Incremental Ingestion for Hive Data in DataHub

Original Slack Thread

Hello All,

I am looking for incremental ingestion from a single cluster.
For example, I have 1+ million datasets in Hive. After doing the initial loading is there any way of ingesting updated/mew datasets in incremental way instead of running the ingestion on the whole cluster?
Currently it takes days to do the ingestion on the complete cluster.

Hey there! :wave: Make sure your message includes the following information if relevant, so we can help more effectively!

  1. Are you using UI or CLI for ingestion?
  2. Which DataHub version are you using? (e.g. 0.12.0)
  3. What data source(s) are you integrating with DataHub? (e.g. BigQuery)
  1. Using both UI and CLI, but CLI is preferred.
  2. Datahub version 0.12.0 and Datahub Actions 0.0.14
  3. Hive data sources

<@U01GZEETMEZ> might be able to speak to this!

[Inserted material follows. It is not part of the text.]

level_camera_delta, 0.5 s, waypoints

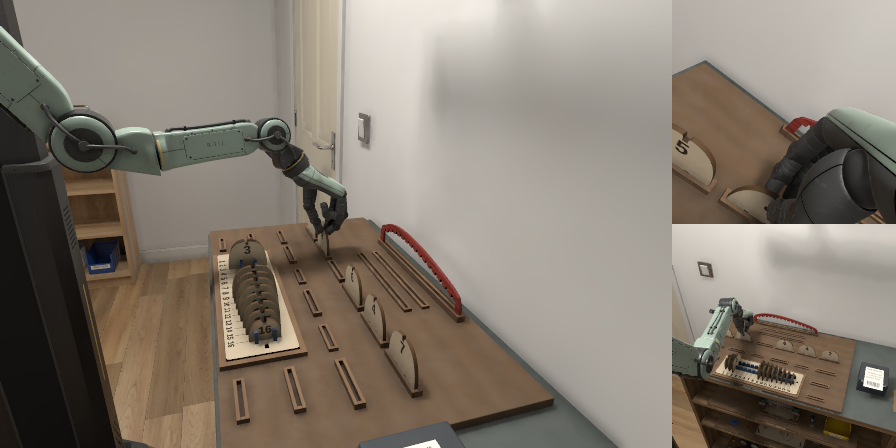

We have support for this sort of incremental ingestion for one or two sources (e.g. powerbi), but it’s not something we’ve built out in general yet

In the particular case of hive, are you ingesting directly from hive or using our hive metastore connector (https://datahubproject.io/docs/next/generated/ingestion/sources/presto-on-hive/)? The latter can be much more performant

Currently using directly Hive.
Will explore presto-on-hive.